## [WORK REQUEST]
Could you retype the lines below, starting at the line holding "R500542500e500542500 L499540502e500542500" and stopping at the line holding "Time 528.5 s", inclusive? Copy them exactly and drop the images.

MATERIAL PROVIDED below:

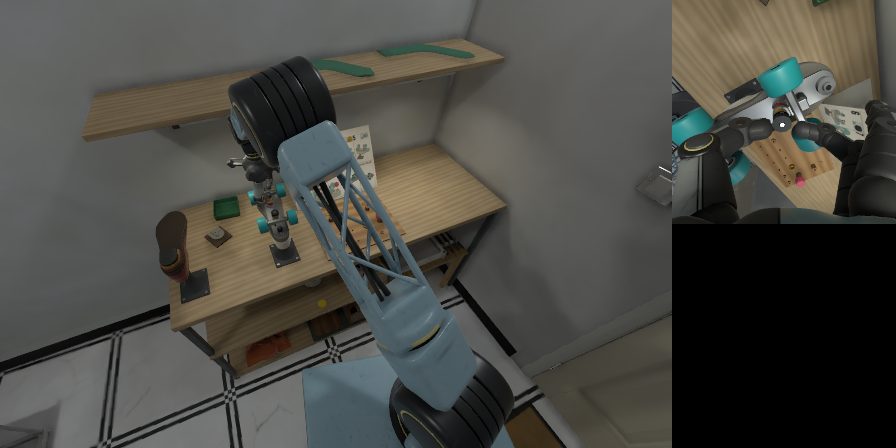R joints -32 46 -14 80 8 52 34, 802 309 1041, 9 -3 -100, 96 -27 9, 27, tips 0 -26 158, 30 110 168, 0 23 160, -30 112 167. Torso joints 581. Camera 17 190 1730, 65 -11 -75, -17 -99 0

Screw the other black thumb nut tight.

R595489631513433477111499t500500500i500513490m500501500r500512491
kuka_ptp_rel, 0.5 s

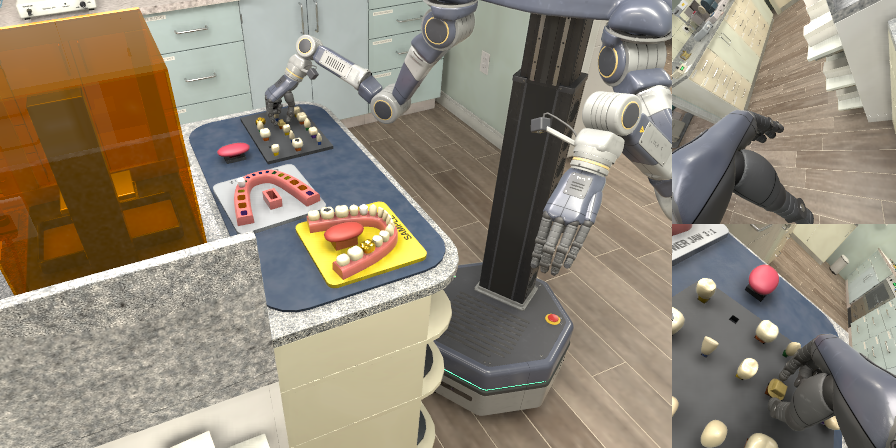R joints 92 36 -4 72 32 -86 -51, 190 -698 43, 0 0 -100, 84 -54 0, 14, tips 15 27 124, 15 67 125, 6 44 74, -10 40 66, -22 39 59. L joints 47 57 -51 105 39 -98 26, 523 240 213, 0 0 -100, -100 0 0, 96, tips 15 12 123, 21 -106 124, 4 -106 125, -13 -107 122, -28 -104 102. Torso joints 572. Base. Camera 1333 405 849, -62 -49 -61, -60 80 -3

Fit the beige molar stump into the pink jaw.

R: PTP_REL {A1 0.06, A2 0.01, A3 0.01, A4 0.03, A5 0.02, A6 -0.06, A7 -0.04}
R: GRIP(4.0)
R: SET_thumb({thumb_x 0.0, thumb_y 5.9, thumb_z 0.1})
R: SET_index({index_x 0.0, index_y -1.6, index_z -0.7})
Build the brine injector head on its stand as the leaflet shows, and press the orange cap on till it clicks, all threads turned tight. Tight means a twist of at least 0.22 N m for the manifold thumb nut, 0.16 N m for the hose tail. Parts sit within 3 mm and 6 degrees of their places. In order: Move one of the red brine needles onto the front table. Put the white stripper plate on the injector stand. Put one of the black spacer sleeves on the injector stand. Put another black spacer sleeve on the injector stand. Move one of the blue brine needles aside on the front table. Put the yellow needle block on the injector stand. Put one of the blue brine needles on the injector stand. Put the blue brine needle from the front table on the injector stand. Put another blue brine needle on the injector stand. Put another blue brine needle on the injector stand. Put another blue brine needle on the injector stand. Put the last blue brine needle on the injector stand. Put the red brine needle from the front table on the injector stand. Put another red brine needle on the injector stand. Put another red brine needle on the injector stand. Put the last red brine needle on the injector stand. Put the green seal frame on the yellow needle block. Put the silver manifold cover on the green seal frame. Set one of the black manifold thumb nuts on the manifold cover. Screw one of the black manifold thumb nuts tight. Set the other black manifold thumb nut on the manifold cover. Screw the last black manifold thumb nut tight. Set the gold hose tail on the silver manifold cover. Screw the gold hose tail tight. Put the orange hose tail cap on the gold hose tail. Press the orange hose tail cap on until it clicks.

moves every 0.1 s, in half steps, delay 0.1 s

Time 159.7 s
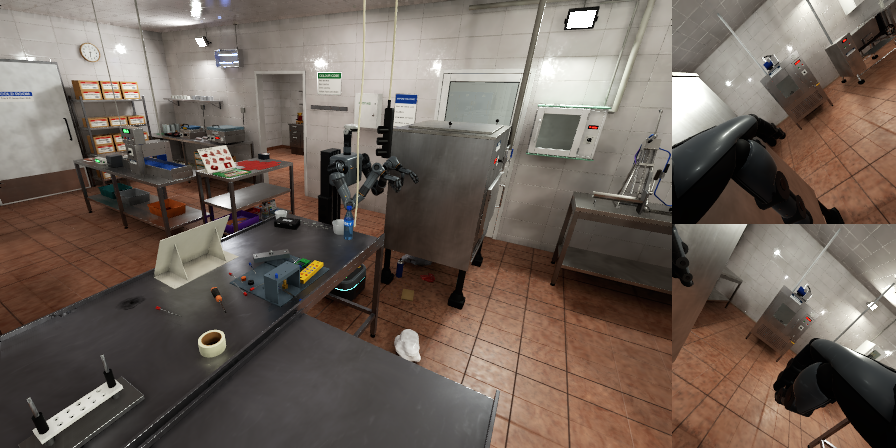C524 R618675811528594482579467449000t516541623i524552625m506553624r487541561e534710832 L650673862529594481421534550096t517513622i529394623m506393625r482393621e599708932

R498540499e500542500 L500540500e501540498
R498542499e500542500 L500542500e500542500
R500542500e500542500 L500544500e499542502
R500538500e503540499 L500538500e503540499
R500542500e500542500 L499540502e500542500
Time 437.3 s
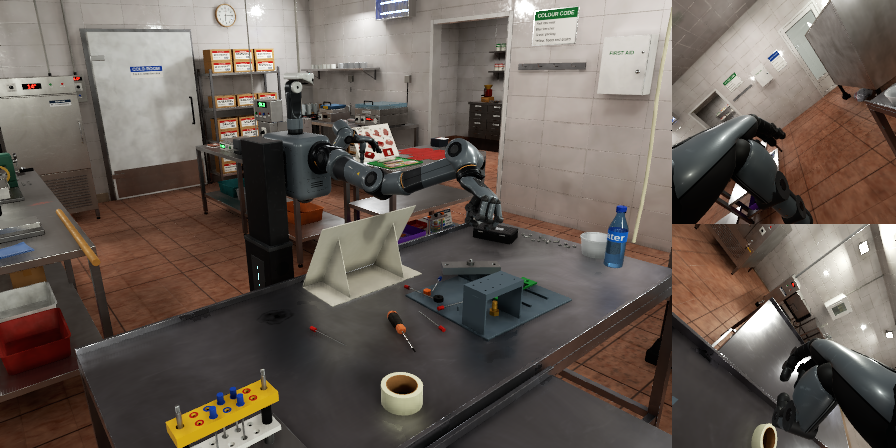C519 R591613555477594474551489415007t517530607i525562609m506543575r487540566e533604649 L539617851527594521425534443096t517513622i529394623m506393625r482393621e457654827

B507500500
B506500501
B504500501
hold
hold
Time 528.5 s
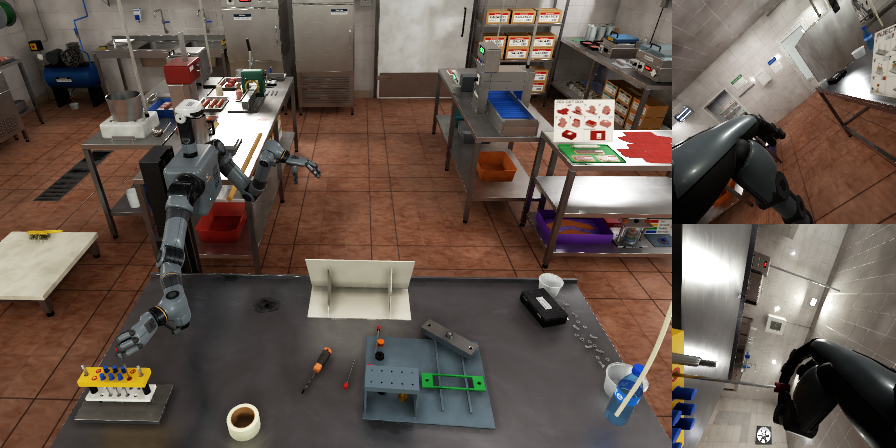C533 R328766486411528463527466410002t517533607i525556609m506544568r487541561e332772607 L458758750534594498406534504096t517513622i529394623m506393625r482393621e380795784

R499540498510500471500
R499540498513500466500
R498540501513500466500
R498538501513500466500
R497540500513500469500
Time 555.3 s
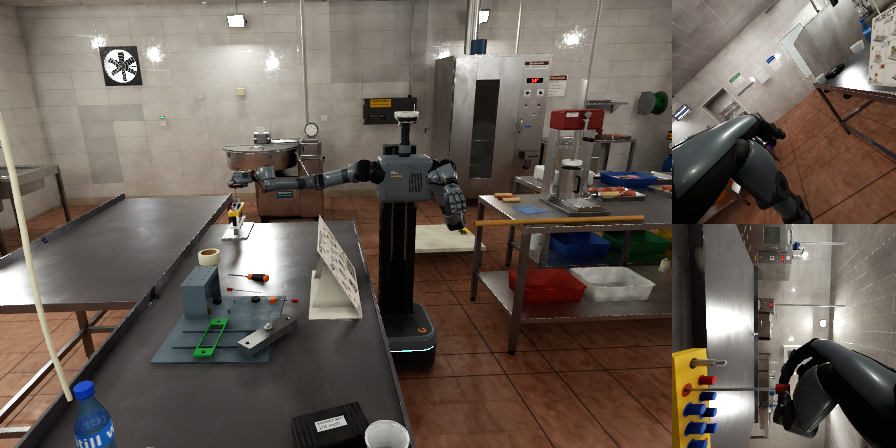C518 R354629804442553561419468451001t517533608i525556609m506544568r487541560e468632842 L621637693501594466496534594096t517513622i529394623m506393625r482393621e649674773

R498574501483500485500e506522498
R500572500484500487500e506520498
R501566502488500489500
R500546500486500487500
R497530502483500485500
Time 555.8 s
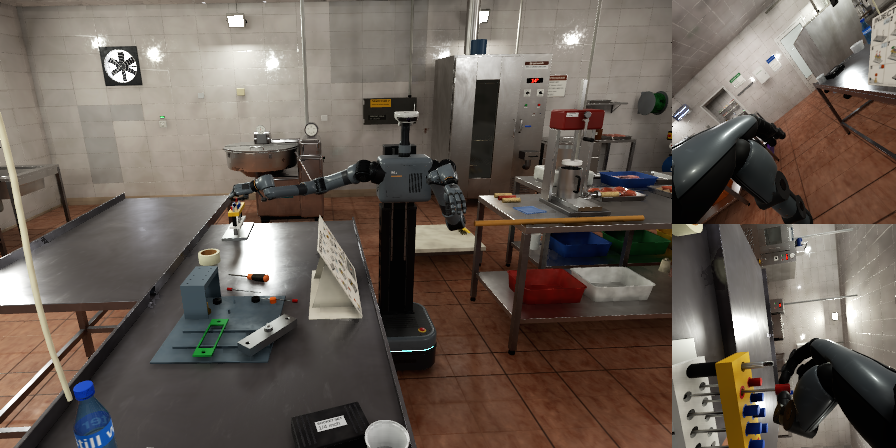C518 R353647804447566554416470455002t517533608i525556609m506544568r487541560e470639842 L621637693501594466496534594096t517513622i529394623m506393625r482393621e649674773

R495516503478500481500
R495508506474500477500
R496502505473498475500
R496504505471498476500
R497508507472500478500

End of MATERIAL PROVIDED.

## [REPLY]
R500542500e500542500 L499540502e500542500
Time 437.3 s
C519 R591613555477594474551489415007t517530607i525562609m506543575r487540566e533604649 L539617851527594521425534443096t517513622i529394623m506393625r482393621e457654827

B507500500
B506500501
B504500501
hold
hold
Time 528.5 s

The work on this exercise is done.